For more information please call  800.727.2766


Employer Not Required to Provide Accommodation Retroactively

Janna DeWitt worked as a customer service representative for Southwestern Bell beginning in 1997. She had Type 1 diabetes, which as she informed her supervisors, required her to monitor her blood sugar levels throughout the day. Diabetes could cause her to develop lethargy, confusion, fatigue, and other physical symptoms and her supervisors were advised of these possibilities. Southwestern Bell allowed her to take breaks to eat or drink something as needed to raise her blood sugar level. She also was authorized to take medical leave on several different occasions in 2009 and 2010.

However, Southwestern Bell started documenting some deficiencies in Ms. DeWitt’s job performance beginning in 2010. She left a service on a customer’s account after the customer had cancelled the service. A possibly terminable offense identified in the employee handbook, Ms. DeWitt was suspended and issued a “Last Chance Agreement.” That agreement advised that any further offenses could lead to termination. Two months later, Southwestern Bell found that Ms. DeWitt had hung up on two customers, which was evidence of poor customer service. Ms. DeWitt denied it but the company had audio recordings and fired her.

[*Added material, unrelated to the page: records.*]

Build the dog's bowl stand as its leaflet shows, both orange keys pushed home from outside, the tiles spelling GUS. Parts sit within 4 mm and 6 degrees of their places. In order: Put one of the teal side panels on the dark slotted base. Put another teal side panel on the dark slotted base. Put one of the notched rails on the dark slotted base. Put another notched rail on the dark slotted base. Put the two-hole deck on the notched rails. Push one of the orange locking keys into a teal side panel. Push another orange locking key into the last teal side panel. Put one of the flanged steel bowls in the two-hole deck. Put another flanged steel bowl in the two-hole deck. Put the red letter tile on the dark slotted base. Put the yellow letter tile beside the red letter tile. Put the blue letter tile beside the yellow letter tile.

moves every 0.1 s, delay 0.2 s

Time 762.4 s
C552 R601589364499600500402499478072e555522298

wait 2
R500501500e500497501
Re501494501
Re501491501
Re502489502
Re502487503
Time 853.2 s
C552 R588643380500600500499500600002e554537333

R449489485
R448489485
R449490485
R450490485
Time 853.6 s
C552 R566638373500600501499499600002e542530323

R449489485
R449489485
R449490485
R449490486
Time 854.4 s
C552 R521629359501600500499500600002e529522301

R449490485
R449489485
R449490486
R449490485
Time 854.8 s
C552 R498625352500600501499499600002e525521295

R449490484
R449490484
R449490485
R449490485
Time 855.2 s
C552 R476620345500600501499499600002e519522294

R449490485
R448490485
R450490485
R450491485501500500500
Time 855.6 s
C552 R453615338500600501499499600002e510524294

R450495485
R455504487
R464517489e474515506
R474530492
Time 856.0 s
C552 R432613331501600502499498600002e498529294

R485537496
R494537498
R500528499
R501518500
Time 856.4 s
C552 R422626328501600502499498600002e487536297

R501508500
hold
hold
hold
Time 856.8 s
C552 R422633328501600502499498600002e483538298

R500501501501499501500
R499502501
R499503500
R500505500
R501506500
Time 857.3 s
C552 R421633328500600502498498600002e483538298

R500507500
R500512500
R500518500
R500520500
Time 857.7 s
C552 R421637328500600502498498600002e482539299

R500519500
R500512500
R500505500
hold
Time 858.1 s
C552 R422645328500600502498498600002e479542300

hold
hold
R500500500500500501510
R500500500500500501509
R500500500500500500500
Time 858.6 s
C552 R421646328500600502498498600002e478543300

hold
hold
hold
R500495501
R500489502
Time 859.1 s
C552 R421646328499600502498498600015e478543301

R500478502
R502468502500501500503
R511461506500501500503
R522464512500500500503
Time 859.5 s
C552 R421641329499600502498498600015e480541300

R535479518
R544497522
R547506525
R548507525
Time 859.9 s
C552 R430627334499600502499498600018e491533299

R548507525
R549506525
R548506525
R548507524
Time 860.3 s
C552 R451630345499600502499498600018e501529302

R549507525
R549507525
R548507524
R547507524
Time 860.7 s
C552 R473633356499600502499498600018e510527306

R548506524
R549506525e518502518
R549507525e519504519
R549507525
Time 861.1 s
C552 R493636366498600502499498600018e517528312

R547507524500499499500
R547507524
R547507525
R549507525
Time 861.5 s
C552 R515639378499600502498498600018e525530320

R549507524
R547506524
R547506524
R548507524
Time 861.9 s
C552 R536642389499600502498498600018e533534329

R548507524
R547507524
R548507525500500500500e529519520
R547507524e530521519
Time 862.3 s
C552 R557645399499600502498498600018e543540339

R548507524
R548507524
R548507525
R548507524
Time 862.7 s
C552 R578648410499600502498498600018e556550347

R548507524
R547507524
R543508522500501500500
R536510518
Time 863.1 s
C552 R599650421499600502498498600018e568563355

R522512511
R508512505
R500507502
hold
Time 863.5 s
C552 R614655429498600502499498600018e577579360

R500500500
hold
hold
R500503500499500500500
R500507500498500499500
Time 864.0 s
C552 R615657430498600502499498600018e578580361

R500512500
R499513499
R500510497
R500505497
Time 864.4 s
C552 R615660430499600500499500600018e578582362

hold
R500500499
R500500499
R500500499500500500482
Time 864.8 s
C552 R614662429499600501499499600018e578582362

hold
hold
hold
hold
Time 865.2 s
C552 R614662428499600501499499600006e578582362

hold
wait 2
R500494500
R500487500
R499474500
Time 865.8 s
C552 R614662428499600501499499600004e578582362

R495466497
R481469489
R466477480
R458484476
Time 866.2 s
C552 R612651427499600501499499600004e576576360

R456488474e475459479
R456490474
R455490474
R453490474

Ms. DeWitt filed a lawsuit alleging that Southwestern Bell violated the Americans with Disabilities Act with her termination. She claimed that the dropped calls were because of her disability. The 10th Circuit Court of Appeals dismissed her case. First, Ms. DeWitt did not request accommodation regarding the dropped calls; she instead had asked for “retroactive leniency for her misconduct … Such retroactive lenience is not a ‘reasonable accommodation’ as defined by the ADA.” Moreover, the circuit court pointed out that employers are not required to overlook prior misconduct as a reasonable accommodation, even if the misconduct is because of a disability. According to the court, the ADA is always “prospective.”